Философия, феноменология, герменевтика и психоанализ сходились в том, что любовь – дает возможность встречи с истиной, которая всегда предстает как нечто исключительное и редкостное, «упасть в любовь» — свидетельство этой неожиданности. Это расстройство привычного порядка не всегда приятно и выносимо субъектом, потому что любовная встреча производит разрыв в знании о себе, дает возможность стать незнакомым для себя. Естественно, что хочется вернуться к обычным комфортным благам, убежать от такой любви.

Что предписано пациенту, который пришел к нам? Иногда специалисты говорят о трудностях перевода с нарциссического языка, о контрпереносной пустоте и сложности выдержать как перенос грандиозности, так и обесценивания. Да, чтобы спасти тонущего, недостаточно протянуть руку – надо, чтобы он в ответ подал свою. Но в любом случае такому анализанту предписана субъективация. Вспомним, как Лакан говорит о переносе: анализант ведет себя также, как Алкивиад в отношении Сократа – он приписывает скрытую агальму-объект своего желания аналитику. Другими словами, Алкивиад словно сам становится тем, кем уже является Сократ – человеком желания, желающим субъектом. Но что актуализирует это желание, влекущее за собой актуализацию любви? Актуализируется любовь-перенос, и, согласно Лакану, «обнаружение отсутствия объекта желания Другого в себе актуализирует желание самого субъекта».

Серж Лессур в одной из лекций говорил, что в старой системе социальных связей, когда нам не удавалось в жизни чего-то достичь, мы всегда могли пойти пожаловаться старшему, на него всегда можно было сослаться, а потом сказать: «Это он виноват!». Сегодня субъект должен выбрать самостоятельно, и это часто ему не удается. Тогда к кому он пойдет жаловаться? Кто будет в ответе? Я опирается на саму структуру человеческого я, которое образуется, организуется в контакте с Другим. Идентификация с тем, чем оно насыщается или тем, что любит. А когда вы сами за себя в ответе, очень трудно кем-либо восхищаться. И тем самым Другой становится препятствием, таким, кто постоянно мешает, ненавидит, пытается остановить и блокировать. Его страшно любить.

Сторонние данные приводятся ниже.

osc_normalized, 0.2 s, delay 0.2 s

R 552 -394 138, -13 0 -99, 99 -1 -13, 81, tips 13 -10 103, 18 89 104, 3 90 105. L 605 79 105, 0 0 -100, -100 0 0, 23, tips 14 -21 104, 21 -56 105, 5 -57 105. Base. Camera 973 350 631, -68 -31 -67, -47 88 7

Либеральный дискурс, может показаться, дает возможность свободы выбора. Может показаться, будто это движение к свободе. Что оно представляет собой освобождение субъекта, но это ошибка. Свобода не бывает тайной. Речь идет просто о другой форме отчуждения. Это уже не тоталитарное отчуждение, а добровольное служение. Для психоаналитика здесь большое поле работы, в основу которого можем положить следующий принцип: наслаждение, как его определил Лакан, это то, чего не надо. Чтобы испытать удовольствие, надо его ограничить. Если только требовать от объекта тотального и бесконечного удовольствия, то это постоянное преодоление кастрации. Разобраться в путанице между удовольствием и наслаждением, желанием и потребностью, когда хочу, а когда можно. Цена современной «нормальности» – исчезновение субъекта желания, и это постоянный внутрипсихический конфликт. Аналитик же вводит ограничение наслаждения, то есть, анализант должен прийти к мысли, что как раз неспособность осуществить свое наслаждение и есть то, что делает его субъектом. Нужно предложить анализанту идею постепенно выстраивать конструкцию, в которой он придет к мысли о существовании другого субъекта. О таком субъекте еще писал Фрейд: это субъект, который говорит «нет». Субъект – это тот, кто сопротивляется дискурсу абсолютного наслаждения. А в неолиберальном дискурсе, который катастрофически нарциссизирован, субъект рассматривается как объект удовлетворения, объект наслаждения. Мы же, повторю, способствуем субъективации анализанта. Возможно, благодаря этому в своей субъективной истории любовь и боль он уже будет мочь разделять.